Don't think of MVs yet, just your datasources and the rules you learned [here](https://www.tinybird.co/guide/best-practices-faster-sql-queries)
> you can see a result of the first three steps in the `fist-draft` [branch](https://github.com/tinybirdco/thinking-in-tinybird/tree/first-draft) of this repo.
## Refactor your data sources
Based on the queries you will do and focused on reducing the amount of scanned data, edit your data source column types and indexes.
> you can check more details about all things to take into account in the `refactor-datasources` [branch](https://github.com/tinybirdco/thinking-in-tinybird/tree/refactor-datasources) of this repo.

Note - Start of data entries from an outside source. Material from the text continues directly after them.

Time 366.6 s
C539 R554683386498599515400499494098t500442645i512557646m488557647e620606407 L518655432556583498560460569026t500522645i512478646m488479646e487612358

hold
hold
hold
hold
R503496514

[Sneak peek](https://ui.us-east.tinybird.co/snapshot/b59d6076f9a747f5898a7916c3ce1767) of the improvements
## Extra tips
The join of our pipe is OK because the companies data source only has 5 rows, but for JOINs with larger data sources, using subqueries reduce a lot the memory footprint. See this [example](https://ui.tinybird.co/snapshot/10e0ab7dcb8e4925bc63a3d46a0eebc2) taken from the Typeform [blogpost](https://www.tinybird.co/blog-posts/typeform-utm-realtime-analytics).
Sometimes your pipes constantly run an aggregtion that scans many rows, or you need several steps to transform the data model into something useful. If that's the case, check [materialized views](https://www.tinybird.co/guide/materialized-views), a feature that let's you transform data at ingestion time and incrementally refresh the view.